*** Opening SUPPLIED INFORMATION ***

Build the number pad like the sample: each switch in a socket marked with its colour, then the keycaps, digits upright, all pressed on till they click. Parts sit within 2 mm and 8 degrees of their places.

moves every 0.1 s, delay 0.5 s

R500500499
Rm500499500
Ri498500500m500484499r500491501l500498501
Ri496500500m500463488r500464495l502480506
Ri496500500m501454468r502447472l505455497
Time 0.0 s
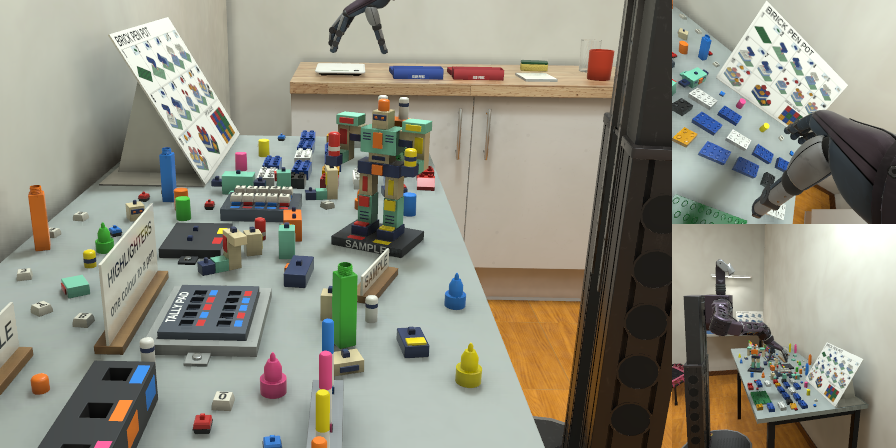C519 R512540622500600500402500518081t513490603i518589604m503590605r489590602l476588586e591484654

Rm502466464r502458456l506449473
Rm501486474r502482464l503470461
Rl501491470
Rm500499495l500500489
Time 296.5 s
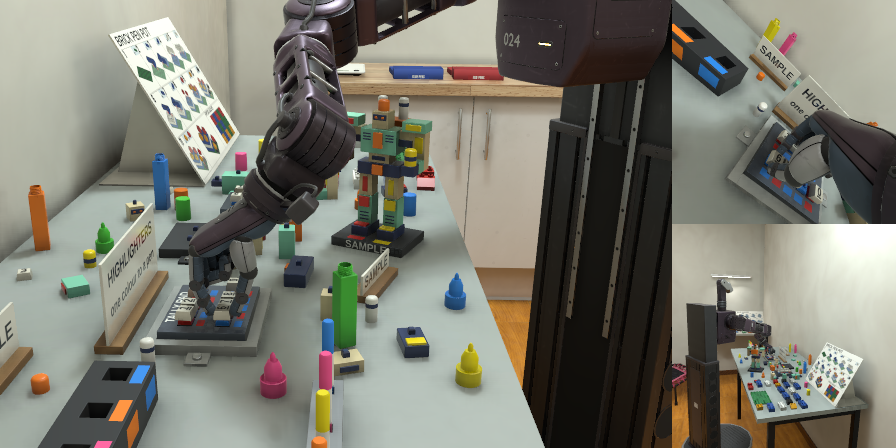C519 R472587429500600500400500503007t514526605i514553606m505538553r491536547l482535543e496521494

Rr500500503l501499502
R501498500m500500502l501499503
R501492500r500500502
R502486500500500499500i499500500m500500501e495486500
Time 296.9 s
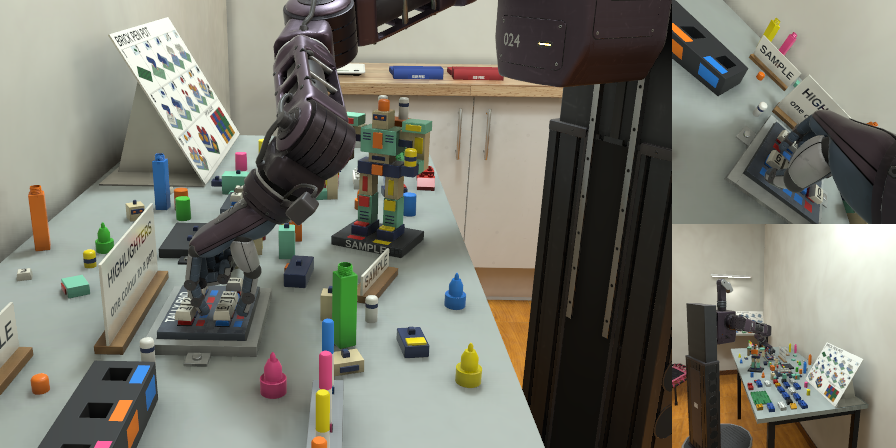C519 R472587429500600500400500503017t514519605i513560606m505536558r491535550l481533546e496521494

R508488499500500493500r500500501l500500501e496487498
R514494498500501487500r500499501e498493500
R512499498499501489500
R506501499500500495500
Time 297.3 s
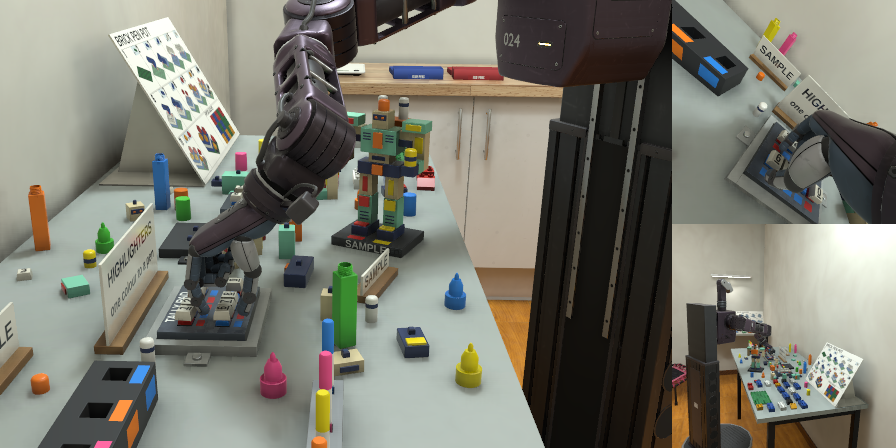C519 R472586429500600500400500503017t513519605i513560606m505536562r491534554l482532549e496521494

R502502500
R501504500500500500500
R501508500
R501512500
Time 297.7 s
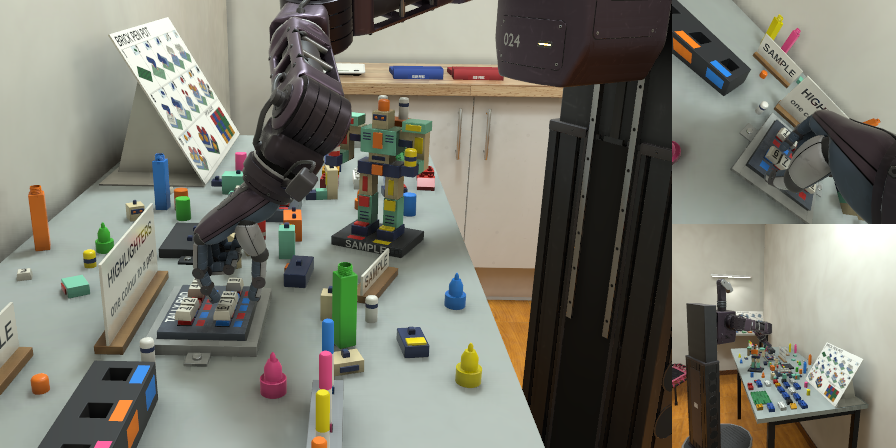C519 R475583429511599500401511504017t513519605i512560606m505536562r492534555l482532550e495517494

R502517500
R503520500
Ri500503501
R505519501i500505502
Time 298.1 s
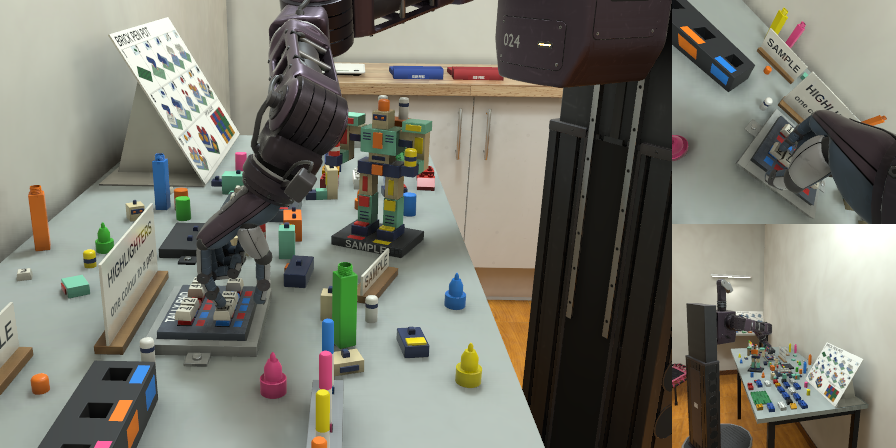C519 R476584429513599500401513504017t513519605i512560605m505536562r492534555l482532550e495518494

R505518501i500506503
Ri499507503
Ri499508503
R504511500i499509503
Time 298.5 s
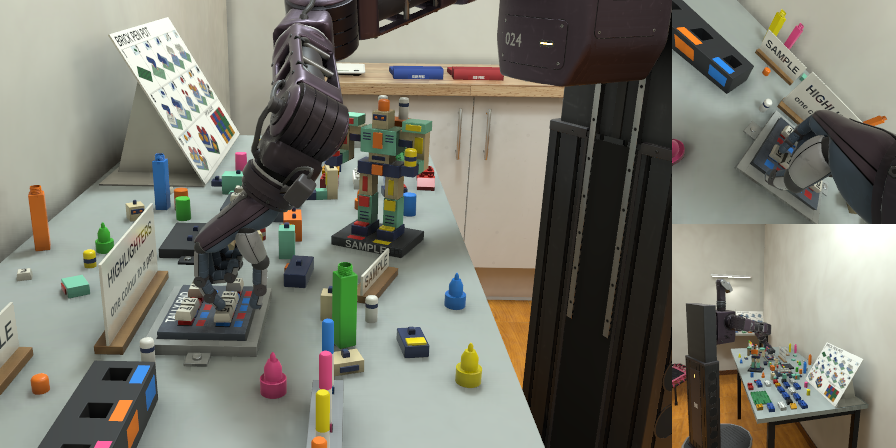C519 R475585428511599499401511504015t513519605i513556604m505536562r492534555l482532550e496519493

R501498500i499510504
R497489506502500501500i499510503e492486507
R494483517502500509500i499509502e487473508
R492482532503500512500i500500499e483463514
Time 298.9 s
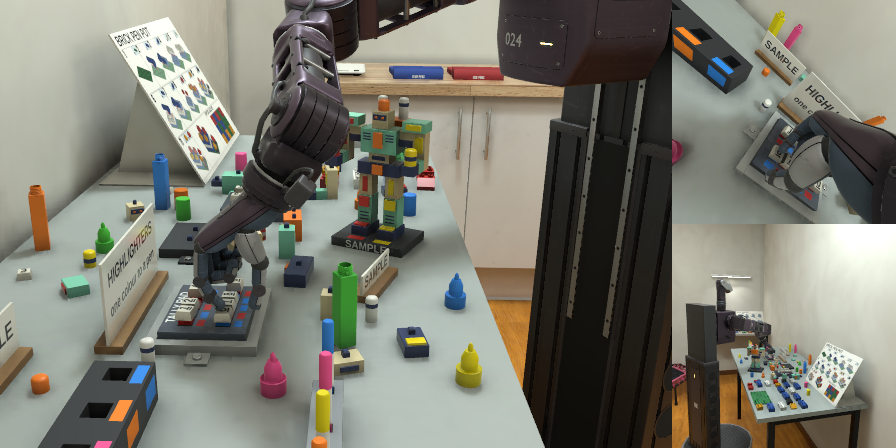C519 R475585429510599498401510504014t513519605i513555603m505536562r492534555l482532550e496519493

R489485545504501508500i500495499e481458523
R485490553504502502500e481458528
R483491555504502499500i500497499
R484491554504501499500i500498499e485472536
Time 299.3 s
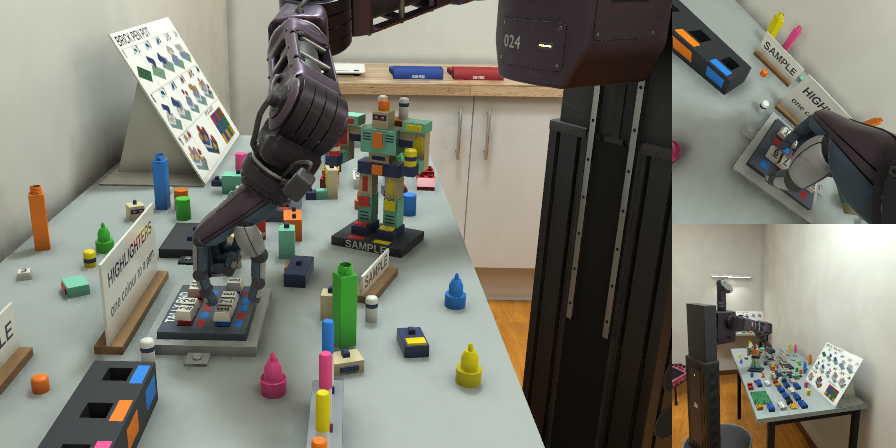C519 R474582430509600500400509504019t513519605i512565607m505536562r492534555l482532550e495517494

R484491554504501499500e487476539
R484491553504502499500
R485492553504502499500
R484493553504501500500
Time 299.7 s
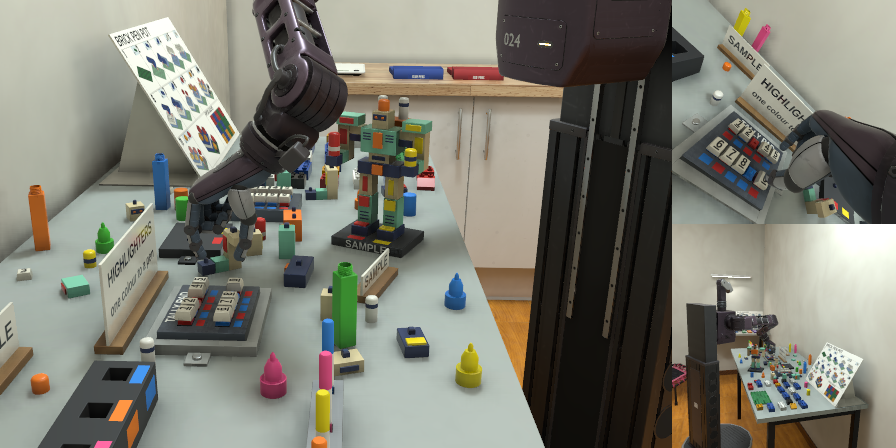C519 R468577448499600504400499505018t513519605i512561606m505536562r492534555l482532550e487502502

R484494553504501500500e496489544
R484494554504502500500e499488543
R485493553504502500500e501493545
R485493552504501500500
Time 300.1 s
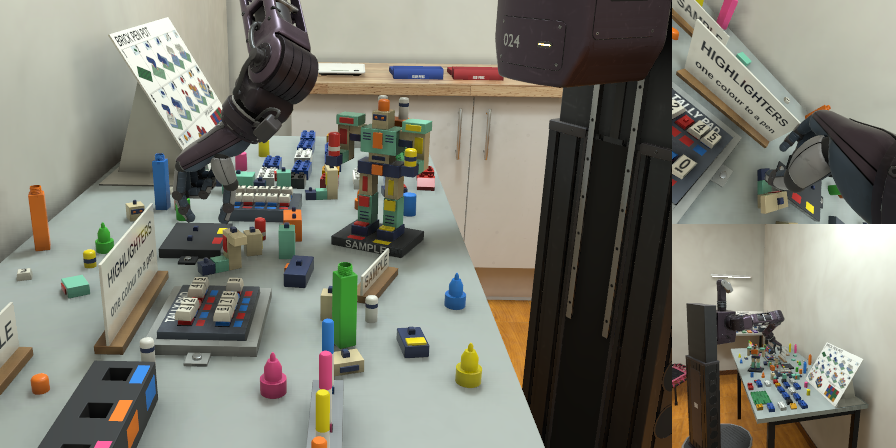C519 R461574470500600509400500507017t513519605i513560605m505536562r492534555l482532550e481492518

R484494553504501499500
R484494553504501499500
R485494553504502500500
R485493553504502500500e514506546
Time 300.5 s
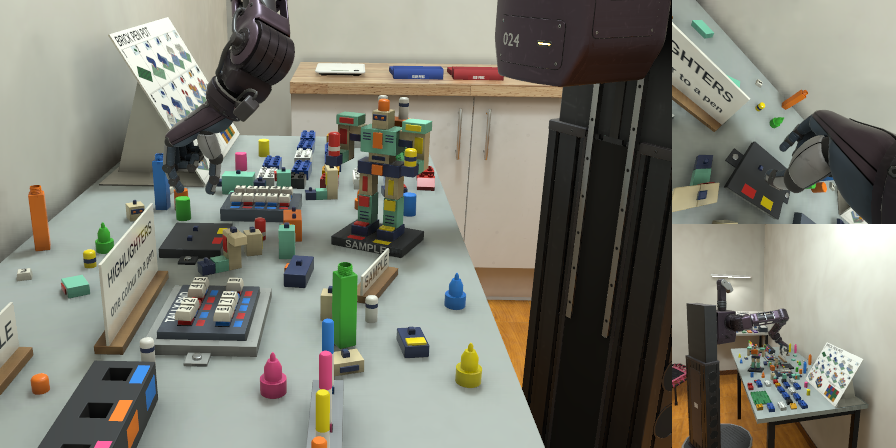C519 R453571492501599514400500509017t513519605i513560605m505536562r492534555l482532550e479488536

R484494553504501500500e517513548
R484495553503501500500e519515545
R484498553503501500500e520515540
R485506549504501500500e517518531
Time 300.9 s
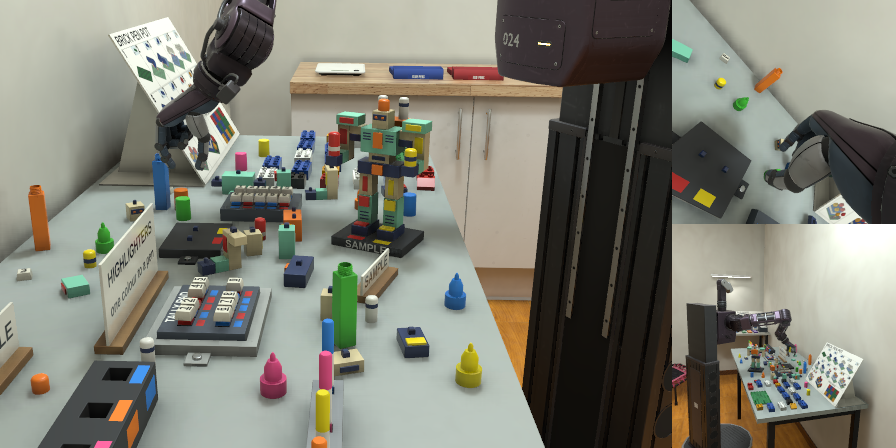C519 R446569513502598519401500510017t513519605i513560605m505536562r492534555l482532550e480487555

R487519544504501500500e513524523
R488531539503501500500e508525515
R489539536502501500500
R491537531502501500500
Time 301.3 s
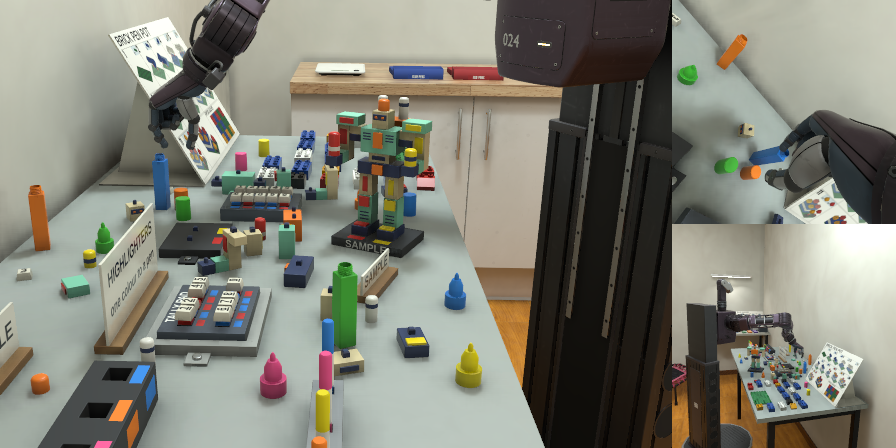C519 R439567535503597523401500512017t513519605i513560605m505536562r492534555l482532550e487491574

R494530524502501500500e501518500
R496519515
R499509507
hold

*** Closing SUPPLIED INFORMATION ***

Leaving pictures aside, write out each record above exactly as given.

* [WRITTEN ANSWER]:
Build the number pad like the sample: each switch in a socket marked with its colour, then the keycaps, digits upright, all pressed on till they click. Parts sit within 2 mm and 8 degrees of their places.

moves every 0.1 s, delay 0.5 s

R500500499
Rm500499500
Ri498500500m500484499r500491501l500498501
Ri496500500m500463488r500464495l502480506
Ri496500500m501454468r502447472l505455497
Time 0.0 s
C519 R512540622500600500402500518081t513490603i518589604m503590605r489590602l476588586e591484654

Rm502466464r502458456l506449473
Rm501486474r502482464l503470461
Rl501491470
Rm500499495l500500489
Time 296.5 s
C519 R472587429500600500400500503007t514526605i514553606m505538553r491536547l482535543e496521494

Rr500500503l501499502
R501498500m500500502l501499503
R501492500r500500502
R502486500500500499500i499500500m500500501e495486500
Time 296.9 s
C519 R472587429500600500400500503017t514519605i513560606m505536558r491535550l481533546e496521494

R508488499500500493500r500500501l500500501e496487498
R514494498500501487500r500499501e498493500
R512499498499501489500
R506501499500500495500
Time 297.3 s
C519 R472586429500600500400500503017t513519605i513560606m505536562r491534554l482532549e496521494

R502502500
R501504500500500500500
R501508500
R501512500
Time 297.7 s
C519 R475583429511599500401511504017t513519605i512560606m505536562r492534555l482532550e495517494

R502517500
R503520500
Ri500503501
R505519501i500505502
Time 298.1 s
C519 R476584429513599500401513504017t513519605i512560605m505536562r492534555l482532550e495518494

R505518501i500506503
Ri499507503
Ri499508503
R504511500i499509503
Time 298.5 s
C519 R475585428511599499401511504015t513519605i513556604m505536562r492534555l482532550e496519493

R501498500i499510504
R497489506502500501500i499510503e492486507
R494483517502500509500i499509502e487473508
R492482532503500512500i500500499e483463514
Time 298.9 s
C519 R475585429510599498401510504014t513519605i513555603m505536562r492534555l482532550e496519493

R489485545504501508500i500495499e481458523
R485490553504502502500e481458528
R483491555504502499500i500497499
R484491554504501499500i500498499e485472536
Time 299.3 s
C519 R474582430509600500400509504019t513519605i512565607m505536562r492534555l482532550e495517494

R484491554504501499500e487476539
R484491553504502499500
R485492553504502499500
R484493553504501500500
Time 299.7 s
C519 R468577448499600504400499505018t513519605i512561606m505536562r492534555l482532550e487502502

R484494553504501500500e496489544
R484494554504502500500e499488543
R485493553504502500500e501493545
R485493552504501500500
Time 300.1 s
C519 R461574470500600509400500507017t513519605i513560605m505536562r492534555l482532550e481492518

R484494553504501499500
R484494553504501499500
R485494553504502500500
R485493553504502500500e514506546
Time 300.5 s
C519 R453571492501599514400500509017t513519605i513560605m505536562r492534555l482532550e479488536

R484494553504501500500e517513548
R484495553503501500500e519515545
R484498553503501500500e520515540
R485506549504501500500e517518531
Time 300.9 s
C519 R446569513502598519401500510017t513519605i513560605m505536562r492534555l482532550e480487555

R487519544504501500500e513524523
R488531539503501500500e508525515
R489539536502501500500
R491537531502501500500
Time 301.3 s
C519 R439567535503597523401500512017t513519605i513560605m505536562r492534555l482532550e487491574

R494530524502501500500e501518500
R496519515
R499509507
hold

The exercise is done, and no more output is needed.